Solved – Raw residuals versus standardised residuals versus studentised residuals – what to use when

goodness of fitresiduals

This looks like a similar question and didn't get many responses.

Omitting tests such as Cook's D, and just looking at residuals as a group, I am interested in how others use residuals when assessing goodness-of-fit. I use the raw residuals:

  1. in a QQ-plot, for assessing normality
  2. in a scatterplot of $y$ versus residuals, for eyeball check of (a) hetereoscedasticity and (b) serial autocorrelation.

For plotting $y$ versus residuals to examine the values for $y$ where outliers may occur, I prefer to use the studentized residuals. The reason for my preference is that it allows easy viewing of which residuals at which $y$-values are problematic, although standardised residuals provide an extremely similar result. My theory on which is used is that it depends on which university one went to.

Is this similar to how others use residuals? Do others use this number of graphs in combination with summary statistics?

Best Answer

This isn't so much an answer as a clarification on terminology. Your question asks about raw, standarized, and studentized residuals. However, this is not the terminology used by most statisticians, though I note your class notes state that it is.

Raw: same as you have it.

Standardized: this is actually the raw residuals divided by the true standard deviation of the residuals. As the true standard deviation is rarely known, a standardized residual is almost never used.

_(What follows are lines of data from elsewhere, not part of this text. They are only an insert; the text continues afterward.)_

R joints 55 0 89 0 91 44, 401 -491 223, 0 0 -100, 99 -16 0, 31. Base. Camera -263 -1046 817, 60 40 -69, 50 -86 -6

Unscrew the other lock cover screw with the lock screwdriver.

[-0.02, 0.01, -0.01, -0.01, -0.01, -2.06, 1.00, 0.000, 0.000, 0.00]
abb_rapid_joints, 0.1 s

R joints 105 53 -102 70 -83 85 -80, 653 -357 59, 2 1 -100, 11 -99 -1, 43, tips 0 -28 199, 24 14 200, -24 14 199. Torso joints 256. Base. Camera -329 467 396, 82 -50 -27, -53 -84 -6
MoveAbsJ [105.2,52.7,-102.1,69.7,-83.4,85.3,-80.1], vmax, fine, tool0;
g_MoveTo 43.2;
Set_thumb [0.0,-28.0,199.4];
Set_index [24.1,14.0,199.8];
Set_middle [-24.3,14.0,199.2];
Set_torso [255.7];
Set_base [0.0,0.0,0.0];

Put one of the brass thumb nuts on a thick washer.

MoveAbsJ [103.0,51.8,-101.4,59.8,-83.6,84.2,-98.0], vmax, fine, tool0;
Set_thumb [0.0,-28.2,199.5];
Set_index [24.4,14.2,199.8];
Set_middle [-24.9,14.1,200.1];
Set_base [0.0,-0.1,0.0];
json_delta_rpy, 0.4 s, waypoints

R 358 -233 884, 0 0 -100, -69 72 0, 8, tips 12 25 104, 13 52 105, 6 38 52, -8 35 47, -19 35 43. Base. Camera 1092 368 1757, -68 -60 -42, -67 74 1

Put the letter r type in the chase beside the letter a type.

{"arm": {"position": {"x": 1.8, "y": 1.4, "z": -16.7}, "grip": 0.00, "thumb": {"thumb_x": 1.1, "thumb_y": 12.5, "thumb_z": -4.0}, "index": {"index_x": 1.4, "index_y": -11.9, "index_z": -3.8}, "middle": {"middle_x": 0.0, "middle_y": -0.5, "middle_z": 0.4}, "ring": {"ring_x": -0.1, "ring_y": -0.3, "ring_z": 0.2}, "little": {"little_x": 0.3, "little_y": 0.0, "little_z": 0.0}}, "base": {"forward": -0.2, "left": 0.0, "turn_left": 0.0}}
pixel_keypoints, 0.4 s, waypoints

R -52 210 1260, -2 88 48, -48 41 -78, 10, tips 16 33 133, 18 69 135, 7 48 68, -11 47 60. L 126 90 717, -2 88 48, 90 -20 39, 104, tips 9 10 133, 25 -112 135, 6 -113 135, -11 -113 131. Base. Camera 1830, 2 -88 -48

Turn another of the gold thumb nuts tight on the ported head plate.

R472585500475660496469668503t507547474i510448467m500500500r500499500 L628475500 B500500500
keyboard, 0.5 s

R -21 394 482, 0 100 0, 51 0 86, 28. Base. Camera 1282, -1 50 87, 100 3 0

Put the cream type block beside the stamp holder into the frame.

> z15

Internally Studentized: because the true standard deviation of the residuals is not typically known, the estimated standard deviation is used instead. This is an interanlly studentized residual, and it is what you called standardized.

Externally Studentized: the same as the internally studentized residual, except that the estimate of the standard deviation of the residuals is calcuated from a regression leaving out the observation in question.

Pearson: the raw residual divided by the standard deviation of the response variable (the y variable) rather than of the residuals. You don't have this one listed.

"leave one out": Doesn't have a formal name, but it is the same as the class notes.

standarized "leave one out": also doesn't have a formal name, but this is not what the class notes call studentized.

Sources:

  1. the same wiki link you have about studentized residuals ("a studentized residual is the quotient resulting from the division of a residual by an estimate of its standard deviation")

  2. documentation for residual calculation in SAS